Pohon cemara udang efektif memecah angin di pantai yang relatif kencang. Pohon ini banyak dijumpai di pantai daerah Bantul sehingga ada pantai dengan nama Pantai Cemara Sewu (karena banyaknya pohon cemara) dan Pantai Gua Cemara (karena banyaknya pohon cemara sehingga terlihat seperti gua).

Setelah matahari tidak terlalu terik, kami menyongsong air laut yang sedari tadi memanggil-manggil. Sheikha yang awalnya terlihat takut karena ombaknya yang besar, menjadi girang setelah ombak menjilat kaki mungilnya yang menjejak pasir pantai.

Ini adalah kedua kalinya Sheikha bermain di pantai. Anak kecil selalu suka air. Sheikha kegirangan setiap air laut “mengejarnya” di pantai. Ia berlarian maju mundur. Ketika air surut, ia berlari menuju air laut. Saya mesti selalu mengejarnya dan memegang tangannya.
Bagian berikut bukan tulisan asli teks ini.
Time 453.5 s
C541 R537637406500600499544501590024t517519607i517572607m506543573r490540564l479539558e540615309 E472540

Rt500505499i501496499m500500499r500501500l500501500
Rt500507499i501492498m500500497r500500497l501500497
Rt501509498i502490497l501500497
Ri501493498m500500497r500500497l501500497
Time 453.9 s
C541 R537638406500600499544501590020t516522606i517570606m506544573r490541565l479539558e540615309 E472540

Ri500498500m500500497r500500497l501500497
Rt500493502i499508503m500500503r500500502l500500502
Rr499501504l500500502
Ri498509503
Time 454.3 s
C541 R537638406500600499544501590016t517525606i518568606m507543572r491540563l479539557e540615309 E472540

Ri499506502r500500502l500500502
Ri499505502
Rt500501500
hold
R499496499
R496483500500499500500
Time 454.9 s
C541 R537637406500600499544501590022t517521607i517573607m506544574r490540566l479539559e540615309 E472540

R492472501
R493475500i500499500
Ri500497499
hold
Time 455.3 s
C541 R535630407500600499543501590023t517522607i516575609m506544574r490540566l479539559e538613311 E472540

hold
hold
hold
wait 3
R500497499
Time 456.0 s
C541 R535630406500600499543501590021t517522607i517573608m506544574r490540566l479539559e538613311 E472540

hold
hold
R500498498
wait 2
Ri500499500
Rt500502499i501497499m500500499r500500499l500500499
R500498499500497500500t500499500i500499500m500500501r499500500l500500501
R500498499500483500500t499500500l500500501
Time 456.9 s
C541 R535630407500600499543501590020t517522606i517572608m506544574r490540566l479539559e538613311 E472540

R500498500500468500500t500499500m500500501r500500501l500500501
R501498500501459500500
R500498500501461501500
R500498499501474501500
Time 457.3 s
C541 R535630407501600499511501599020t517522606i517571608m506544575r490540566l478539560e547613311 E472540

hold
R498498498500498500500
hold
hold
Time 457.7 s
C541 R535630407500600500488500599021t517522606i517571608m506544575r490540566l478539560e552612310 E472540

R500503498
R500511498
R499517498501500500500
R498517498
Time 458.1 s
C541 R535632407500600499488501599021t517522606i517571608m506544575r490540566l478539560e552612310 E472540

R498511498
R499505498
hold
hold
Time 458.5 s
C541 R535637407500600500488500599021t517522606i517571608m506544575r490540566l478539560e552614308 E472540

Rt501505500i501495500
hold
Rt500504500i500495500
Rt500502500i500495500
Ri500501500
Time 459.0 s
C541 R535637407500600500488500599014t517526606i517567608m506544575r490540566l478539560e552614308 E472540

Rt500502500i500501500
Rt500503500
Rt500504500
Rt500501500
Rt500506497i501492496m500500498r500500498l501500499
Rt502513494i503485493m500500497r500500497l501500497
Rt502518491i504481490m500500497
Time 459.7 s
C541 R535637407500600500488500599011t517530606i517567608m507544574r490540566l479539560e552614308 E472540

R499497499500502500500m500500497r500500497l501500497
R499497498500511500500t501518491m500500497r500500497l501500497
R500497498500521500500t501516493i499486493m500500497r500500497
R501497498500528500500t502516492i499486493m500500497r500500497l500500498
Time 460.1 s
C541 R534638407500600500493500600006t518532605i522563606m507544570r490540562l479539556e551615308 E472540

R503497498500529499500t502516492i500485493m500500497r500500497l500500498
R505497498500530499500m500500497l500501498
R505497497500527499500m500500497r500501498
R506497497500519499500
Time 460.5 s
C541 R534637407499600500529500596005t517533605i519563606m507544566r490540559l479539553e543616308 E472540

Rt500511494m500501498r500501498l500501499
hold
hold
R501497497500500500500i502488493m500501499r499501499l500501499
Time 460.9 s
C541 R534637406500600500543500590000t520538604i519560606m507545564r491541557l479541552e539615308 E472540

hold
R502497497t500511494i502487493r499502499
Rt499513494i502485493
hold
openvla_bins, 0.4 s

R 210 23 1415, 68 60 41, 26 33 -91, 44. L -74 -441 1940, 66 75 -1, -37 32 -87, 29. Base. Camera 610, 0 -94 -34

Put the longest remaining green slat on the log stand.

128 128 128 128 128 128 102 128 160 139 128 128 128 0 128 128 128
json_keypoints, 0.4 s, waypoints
Ombak di pantai kawasan Bantul memang relatif besar.

Selama hampir satu jam, kami berlarian, berteriak, berbasah-basahan, bermain pasir.

Waktunya untuk pulang, jangan sampai kemalaman sampai di rumah. Setelah berbersih diri dan menenggak es degan, kami menyalakan kendaraan dan memulai perjalanan pulang. Ada tiga rute yang bisa kami ambil. Pertama, kembali membelah hutan Wonosadi dengan jalan naik turun berkelok dengan risiko jalanan yang relatif gelap. Pilihan kedua, melewati jalur Ring Road Selatan kemudian ke timur menuju Solo. Terakhir lewat Kota Jogja dengan risiko macet.

Kami sepakat lewat Kota Jogja, melewati Malioboro, meskipun kami tahu bakal terjadi kemacetan. Jalanan kota menuju Malioboro cukup lancar. Mendekati Malioboro, kemacetan mulai terjadi. Di Malioboro, kendaraan berjalan 10 km/jam, kadang berhenti sejenak. Kami tidak turun di Malioboro, hanya menikmatinya dari dalam kendaraan.

Malioboro masih seperti dulu: ramai, riuh, dan ngangeni.

Kami melanjutkan perjalanan pulang, menuju Solo. Melewati Klaten, setelah berhenti sejenak di Masjid Al-Aqsha yang megah itu. Sampai rumah, waktu menunjukkan pukul 21.00.

Sungguh perjalalan yang melelahkan. Namun, kami merasa bahagis. Dan seporsi mie rebus menyempurnakan kebahagiaan kami hari itu.